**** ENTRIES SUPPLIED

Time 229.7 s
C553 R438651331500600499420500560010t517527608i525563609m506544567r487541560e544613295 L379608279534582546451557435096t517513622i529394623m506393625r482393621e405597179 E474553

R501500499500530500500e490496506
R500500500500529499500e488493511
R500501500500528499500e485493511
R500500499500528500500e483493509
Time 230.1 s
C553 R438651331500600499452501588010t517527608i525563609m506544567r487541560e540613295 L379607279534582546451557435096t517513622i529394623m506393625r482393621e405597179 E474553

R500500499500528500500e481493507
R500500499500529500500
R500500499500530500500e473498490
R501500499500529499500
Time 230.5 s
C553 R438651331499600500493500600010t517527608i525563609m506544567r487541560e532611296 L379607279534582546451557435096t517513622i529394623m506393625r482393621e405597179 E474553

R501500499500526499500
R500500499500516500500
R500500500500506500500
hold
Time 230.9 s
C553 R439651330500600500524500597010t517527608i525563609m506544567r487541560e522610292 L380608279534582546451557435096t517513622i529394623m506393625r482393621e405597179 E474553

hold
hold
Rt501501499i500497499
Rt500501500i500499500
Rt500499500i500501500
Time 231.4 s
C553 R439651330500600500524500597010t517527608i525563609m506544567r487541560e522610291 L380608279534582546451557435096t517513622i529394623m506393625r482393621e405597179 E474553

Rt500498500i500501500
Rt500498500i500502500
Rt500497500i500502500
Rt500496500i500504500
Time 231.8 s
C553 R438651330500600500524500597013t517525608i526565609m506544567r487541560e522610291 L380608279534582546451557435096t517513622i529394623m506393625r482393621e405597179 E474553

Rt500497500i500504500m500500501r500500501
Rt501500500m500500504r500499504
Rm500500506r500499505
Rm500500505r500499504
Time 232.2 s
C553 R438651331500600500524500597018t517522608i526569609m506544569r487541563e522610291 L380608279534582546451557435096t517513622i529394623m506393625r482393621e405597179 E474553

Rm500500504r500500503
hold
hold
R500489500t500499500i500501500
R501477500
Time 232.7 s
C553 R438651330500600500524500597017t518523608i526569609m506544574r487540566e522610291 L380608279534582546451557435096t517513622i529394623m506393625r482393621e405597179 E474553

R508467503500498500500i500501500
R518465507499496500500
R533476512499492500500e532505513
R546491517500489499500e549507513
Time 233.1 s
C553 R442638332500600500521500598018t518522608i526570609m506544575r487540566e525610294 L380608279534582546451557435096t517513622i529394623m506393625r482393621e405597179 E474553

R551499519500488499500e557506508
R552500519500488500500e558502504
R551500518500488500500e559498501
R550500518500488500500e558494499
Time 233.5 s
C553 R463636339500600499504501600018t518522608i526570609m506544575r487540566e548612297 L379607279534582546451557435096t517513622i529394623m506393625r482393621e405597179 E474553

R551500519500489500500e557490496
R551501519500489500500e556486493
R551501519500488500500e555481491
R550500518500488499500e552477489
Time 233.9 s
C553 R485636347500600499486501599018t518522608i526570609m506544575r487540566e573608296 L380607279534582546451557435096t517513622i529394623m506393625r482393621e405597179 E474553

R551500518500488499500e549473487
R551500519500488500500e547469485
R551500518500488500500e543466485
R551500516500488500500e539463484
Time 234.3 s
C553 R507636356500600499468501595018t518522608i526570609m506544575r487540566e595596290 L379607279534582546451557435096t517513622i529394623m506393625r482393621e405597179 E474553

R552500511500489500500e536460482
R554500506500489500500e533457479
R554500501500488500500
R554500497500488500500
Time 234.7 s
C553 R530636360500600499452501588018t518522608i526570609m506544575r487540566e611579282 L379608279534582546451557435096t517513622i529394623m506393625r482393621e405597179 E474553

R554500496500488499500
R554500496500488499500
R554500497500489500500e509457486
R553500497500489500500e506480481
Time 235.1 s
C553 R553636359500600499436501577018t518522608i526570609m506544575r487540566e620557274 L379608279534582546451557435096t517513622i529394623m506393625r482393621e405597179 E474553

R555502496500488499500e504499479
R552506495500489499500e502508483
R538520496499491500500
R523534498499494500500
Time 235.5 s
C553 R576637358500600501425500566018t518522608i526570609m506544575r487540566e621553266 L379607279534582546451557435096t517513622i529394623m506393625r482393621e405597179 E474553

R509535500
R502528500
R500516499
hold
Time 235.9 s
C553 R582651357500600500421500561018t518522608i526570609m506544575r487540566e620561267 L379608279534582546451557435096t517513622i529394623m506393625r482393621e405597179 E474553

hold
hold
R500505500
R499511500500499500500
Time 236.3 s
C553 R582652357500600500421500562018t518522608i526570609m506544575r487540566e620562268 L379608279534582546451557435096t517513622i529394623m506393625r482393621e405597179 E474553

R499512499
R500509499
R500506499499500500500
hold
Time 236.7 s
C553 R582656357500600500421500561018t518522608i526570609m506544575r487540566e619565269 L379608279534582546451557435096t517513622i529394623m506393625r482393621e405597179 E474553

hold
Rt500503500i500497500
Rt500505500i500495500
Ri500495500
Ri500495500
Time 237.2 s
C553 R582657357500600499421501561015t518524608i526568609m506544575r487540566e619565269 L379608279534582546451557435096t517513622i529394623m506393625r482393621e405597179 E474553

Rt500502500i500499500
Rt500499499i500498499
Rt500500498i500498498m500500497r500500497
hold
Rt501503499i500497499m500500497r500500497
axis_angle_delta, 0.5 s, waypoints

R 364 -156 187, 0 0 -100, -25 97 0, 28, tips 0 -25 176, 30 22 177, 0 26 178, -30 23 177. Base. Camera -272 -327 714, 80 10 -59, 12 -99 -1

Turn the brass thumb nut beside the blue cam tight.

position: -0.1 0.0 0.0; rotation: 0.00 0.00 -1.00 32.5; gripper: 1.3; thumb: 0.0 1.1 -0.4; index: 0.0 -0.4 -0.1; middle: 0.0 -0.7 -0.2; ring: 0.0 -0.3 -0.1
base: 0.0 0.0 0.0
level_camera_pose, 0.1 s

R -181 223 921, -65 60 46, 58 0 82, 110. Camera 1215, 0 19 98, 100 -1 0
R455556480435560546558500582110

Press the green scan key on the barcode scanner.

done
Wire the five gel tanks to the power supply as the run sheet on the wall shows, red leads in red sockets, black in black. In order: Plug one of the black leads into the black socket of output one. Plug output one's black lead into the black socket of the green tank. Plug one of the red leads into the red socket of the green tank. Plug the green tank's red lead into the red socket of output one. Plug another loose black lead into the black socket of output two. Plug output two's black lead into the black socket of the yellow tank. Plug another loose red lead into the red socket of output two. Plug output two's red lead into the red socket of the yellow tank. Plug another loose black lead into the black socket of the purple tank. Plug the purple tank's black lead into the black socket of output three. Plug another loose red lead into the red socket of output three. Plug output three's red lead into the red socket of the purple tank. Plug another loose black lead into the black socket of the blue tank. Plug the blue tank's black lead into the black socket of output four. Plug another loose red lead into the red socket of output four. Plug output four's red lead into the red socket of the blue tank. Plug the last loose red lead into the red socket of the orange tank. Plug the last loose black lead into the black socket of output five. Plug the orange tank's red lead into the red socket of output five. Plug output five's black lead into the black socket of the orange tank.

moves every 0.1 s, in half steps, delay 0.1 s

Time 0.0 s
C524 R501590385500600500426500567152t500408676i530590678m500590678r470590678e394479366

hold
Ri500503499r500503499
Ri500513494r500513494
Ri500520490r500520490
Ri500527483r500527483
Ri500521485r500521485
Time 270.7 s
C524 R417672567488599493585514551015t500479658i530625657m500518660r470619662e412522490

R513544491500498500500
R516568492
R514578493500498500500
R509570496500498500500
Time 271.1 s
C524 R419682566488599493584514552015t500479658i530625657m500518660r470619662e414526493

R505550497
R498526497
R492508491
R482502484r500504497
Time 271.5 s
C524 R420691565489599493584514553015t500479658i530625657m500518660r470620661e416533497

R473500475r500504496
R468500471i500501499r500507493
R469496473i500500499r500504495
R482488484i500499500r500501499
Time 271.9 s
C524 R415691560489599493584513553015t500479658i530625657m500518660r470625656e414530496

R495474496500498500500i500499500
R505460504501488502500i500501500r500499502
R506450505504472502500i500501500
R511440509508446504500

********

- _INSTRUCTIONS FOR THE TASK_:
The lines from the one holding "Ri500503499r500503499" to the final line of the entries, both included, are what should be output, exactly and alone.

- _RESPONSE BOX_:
Ri500503499r500503499
Ri500513494r500513494
Ri500520490r500520490
Ri500527483r500527483
Ri500521485r500521485
Time 270.7 s
C524 R417672567488599493585514551015t500479658i530625657m500518660r470619662e412522490

R513544491500498500500
R516568492
R514578493500498500500
R509570496500498500500
Time 271.1 s
C524 R419682566488599493584514552015t500479658i530625657m500518660r470619662e414526493

R505550497
R498526497
R492508491
R482502484r500504497
Time 271.5 s
C524 R420691565489599493584514553015t500479658i530625657m500518660r470620661e416533497

R473500475r500504496
R468500471i500501499r500507493
R469496473i500500499r500504495
R482488484i500499500r500501499
Time 271.9 s
C524 R415691560489599493584513553015t500479658i530625657m500518660r470625656e414530496

R495474496500498500500i500499500
R505460504501488502500i500501500r500499502
R506450505504472502500i500501500
R511440509508446504500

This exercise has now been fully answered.